Max tried to think back. So much had happened in the meantime that this morning felt like a long time ago. Starting with he and Justin’s morning swim, he explained about the whirlpool, the cave, and the hole in the wall.

“Was this hole shaped like a door, by any chance?” Swanson asked him.

“No.”

When Max further described the hole, Swanson told him, “It’s likely that you passed through a rift between dimensions when you entered Tranz-D.” Then, after a moment of contemplation, “It’s entirely possible that the dimensional integrity of Tranz-D itself is deteriorating, and ‘holes’ are appearing between that dimension and others… But why?…”

“Holes between dimensions…” To Max, this was starting to sound like something from one of his parents’ more bizarre accounts.

“Please tell me, Max, what was going on in there?” Swanson pressed him still further.

“Well… nothing, at first. There was no one around. Then this alarm started and there were robot guards everywhere…”

“Androids…” Swanson mused after Max explained about his capture and finding his new gear in the holding cell, “but no people…” Yet, after such a battle, he had no trouble seeing why Max was so wary. “And you say you have a friend trapped in there?”

“Yeah!” Max nearly knocked over his chair standing up. He had gotten so lost in this place, and the librarian’s explanations. “I almost forgot! I’ve gotta go find him!”

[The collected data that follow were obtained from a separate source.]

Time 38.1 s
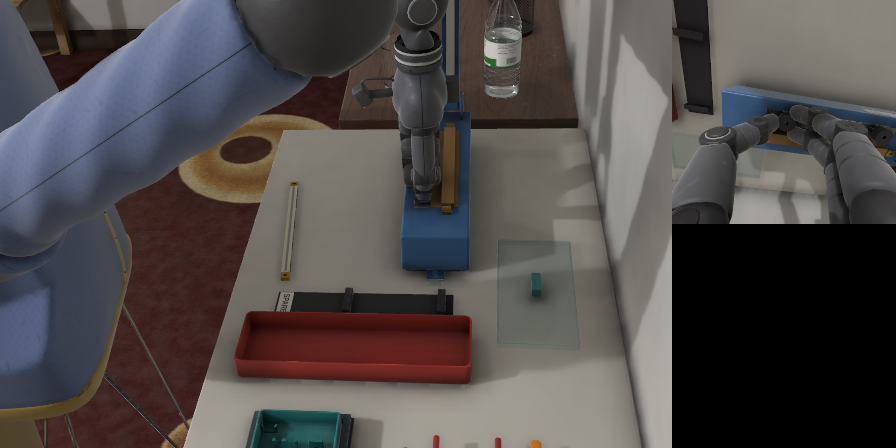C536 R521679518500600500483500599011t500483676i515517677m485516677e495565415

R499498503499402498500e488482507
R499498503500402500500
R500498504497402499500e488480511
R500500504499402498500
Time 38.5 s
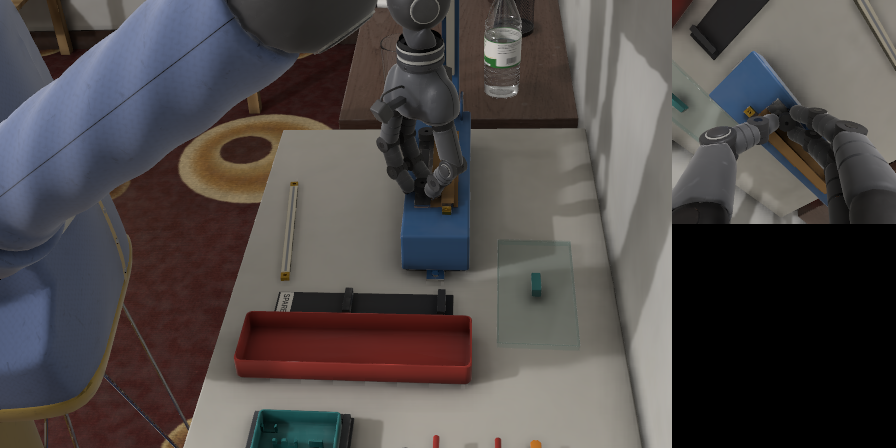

“Whoa! Slow down, man,” Swanson said. “Do you even know where to begin? Your friend may still be alive but—”

“He has to be,” Max cut him off with quiet determination, and a look the librarian was sure must have a sad tale to go with it, “Not him too… He’s my friend. I have to go back and see.”

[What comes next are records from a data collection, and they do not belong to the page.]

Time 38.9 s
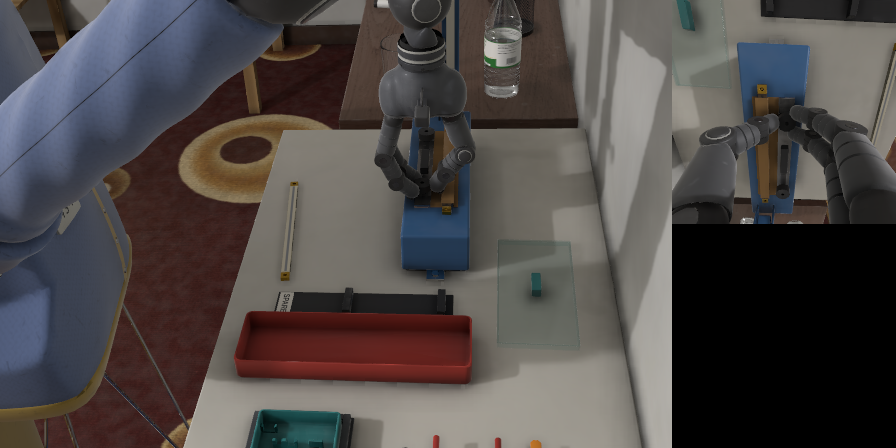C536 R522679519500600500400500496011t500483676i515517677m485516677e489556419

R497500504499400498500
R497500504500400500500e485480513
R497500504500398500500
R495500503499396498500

“Well, on one hand, I would suggest you go find him as soon as you can. But given what you’re up against, I wouldn’t recommend going in unprepared.”

“I have to do something.”

“I know. Most of what little we have about Tranz-D is on the thirteenth floor, the same level as the warpgate. The Centralict Library has been built and rebuilt many times over the centuries, but those books are always kept near the warpgate. After all, it’s said that the creators of Tranz-D were also the founders of this library. Of course, I don’t like to go to that section anymore unless my work takes me there.” Even as he said this, he tried to remember what errand had brought him to that section to begin with anyway.

“You see, in recent years, people have started disappearing without a trace. From time to time. At first, I just liked to believe people were leaving without telling their friends, but it’s gotten worse over the years. I shouldn’t even be telling you this— my supervisors don’t like us to talk about it— but now I’m beginning to think that the disappearances may have something to do with that warpgate… If something has gone wrong in Tranz-D… Maybe deterioration of dimensional barriers…”

“I have to try.”

“Good luck, Max. I hope you find your friend.”

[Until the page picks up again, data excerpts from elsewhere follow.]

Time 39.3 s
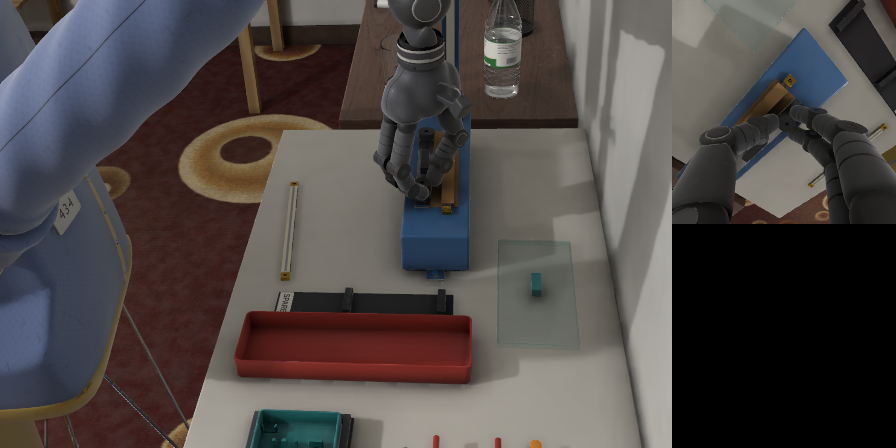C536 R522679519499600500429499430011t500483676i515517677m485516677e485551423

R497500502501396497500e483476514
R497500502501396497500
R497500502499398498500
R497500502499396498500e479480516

Seeing that he wasn’t going to be able to get any further information out of Max as long as he was focused on finding Justin, the librarian gave him directions back to the warpgate, and some info on where to find the most useful books he could think of. In spite of Swanson’s warning, Max had decided to try to get some more information. In spite of his sense of urgency, he reminded himself that he had no way of finding Justin, and would quickly become as lost as his friend was.

As he wandered among the stacks, scanning the guide signs, he thought about all his parents’ tales, and his increasing certainty that he was now living in one. Back then, he had believed in them unquestioningly. During his long years in Paradise, had wanted to believe as the outside world grew ever more distant.

In fact, now that he thought about it, he had never really stopped believing.

Yet Max would soon be doing his believing someplace else, as the room shimmered for a moment, and then was vacant.